I simply stared at him, too horrified and fascinated to speak. For one fleeting instant, I saw it: the flash of the image in my mind. The Gray Man, taller, more terrible, smoke rolling off him like mist off the water, and me beside him: beautiful and terrifying, my hair streaming behind me, and dark power glowing in my eyes, as ancient and ungovernable as the sea crashing behind me.

And then the image shattered, and I was just myself again, shivering in the needling, misty rain that had begun to fall on us.

“It is our destiny,” the Gray Man said, as though he had seen exactly what I had just seen. And then, without another word, we began to walk forward.

I don’t know how I put one foot in front of the other. I hadn’t consciously decided to move forward. Maybe I had no choice. Maybe this was as inevitable as the changing of the tides, a foregone conclusion from the moment he saw me, a toddler chasing a cat in a garden. We had come full circle.

Still, a part of me was fighting it, the very human part, who was still sure I would drown, who was sure I had no power at all, and that I was sacrificing myself for nothing.

No, not for nothing, another voice inside me whispered. For my mother. For my family. For the rest of the people in this place that had always been my home, even if I hadn’t known it until a few days ago. Perhaps it was this that propelled me forward, as the bitterly cold waves broke over my shins, soaking my jeans, casting salty spray up into my face.

My heart was pounding like it would break through my ribcage. My breath came in short, sharp, panicked gasps. Tears gathered in my eyes, spilling over to join the salt already on my cheeks. And yet, no part of me was fighting to turn around, only to plunge inexorably forward to meet… whatever might happen. The water lapped at my chest now, rolling with a steady rhythm like it would rock me to sleep. I closed my eyes, succumbing to it.

Let it be like falling asleep and slipping into a dream. Please.

And then it began to happen.

A tingling sensation began beneath my ribs, and in the tips of my fingers. At first I thought it must be the numbing cold, but it was not. This tingling was warm and deep, like a promise. The Gray Man’s hand tightened around mine… perhaps he could feel it, too.

And then it was as though something broke open inside of me. It wasn’t exactly painful, but I had to brace myself against it. Something was waking up, filling me up, probing at my boundaries, urging me to surrender to it.Was this it?I thought.Was this what death felt like?

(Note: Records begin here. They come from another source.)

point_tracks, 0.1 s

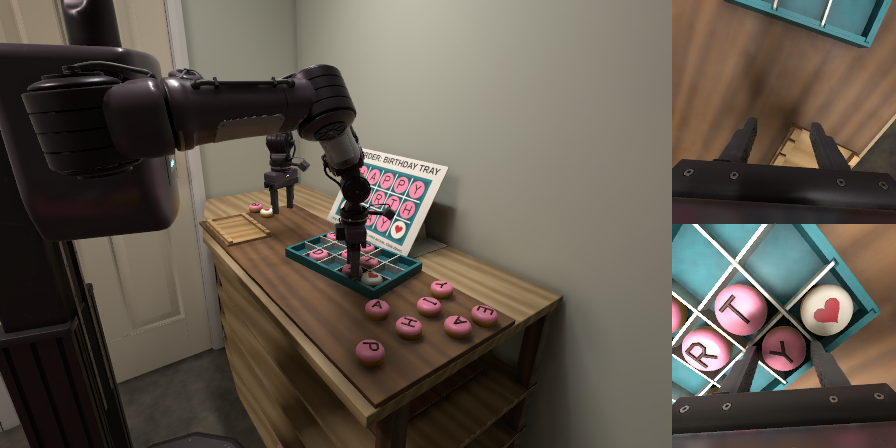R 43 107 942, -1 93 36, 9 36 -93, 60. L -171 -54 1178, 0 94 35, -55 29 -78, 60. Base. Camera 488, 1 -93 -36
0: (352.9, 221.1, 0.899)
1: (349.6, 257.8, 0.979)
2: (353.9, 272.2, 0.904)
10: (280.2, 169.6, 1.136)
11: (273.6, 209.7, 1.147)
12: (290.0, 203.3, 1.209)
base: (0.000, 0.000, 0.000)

No, it was too bright. Too alive. It sang in my bones and seared beneath my skin. I realized it just as the water closed over my head.

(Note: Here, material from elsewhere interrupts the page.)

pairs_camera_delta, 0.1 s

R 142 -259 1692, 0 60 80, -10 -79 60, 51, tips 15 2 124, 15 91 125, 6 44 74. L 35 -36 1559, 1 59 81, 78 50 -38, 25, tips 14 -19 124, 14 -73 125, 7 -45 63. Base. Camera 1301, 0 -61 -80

This was what magic felt like.

Something inside me was singing for joy. It was true. There was magic in me, a magic I could barely understand, much less control; and yet it was mine, fully and completely. In the hum of it was a song older than the world, deeper than this ocean. And powerful… so powerful that it threatened to steal the last reserve of air from my lungs.

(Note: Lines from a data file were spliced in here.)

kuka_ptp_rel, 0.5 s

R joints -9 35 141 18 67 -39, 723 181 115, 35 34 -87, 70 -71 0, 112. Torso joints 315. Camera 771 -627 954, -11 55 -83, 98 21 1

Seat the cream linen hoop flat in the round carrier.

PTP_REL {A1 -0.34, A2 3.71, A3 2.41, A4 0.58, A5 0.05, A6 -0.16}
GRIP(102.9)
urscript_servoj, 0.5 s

It was true. I was powerful. How could I ever have doubted it? But the wonder twisted instantly to fear. This power would belong to him before I could even learn to wield it. I would be his tool, just as he had said, and he would use me to destroy everything I tried to save. My anger screamed inside me.

You idiot, Wren. It’s all been for nothing. He was right all along, and you played right into his hands.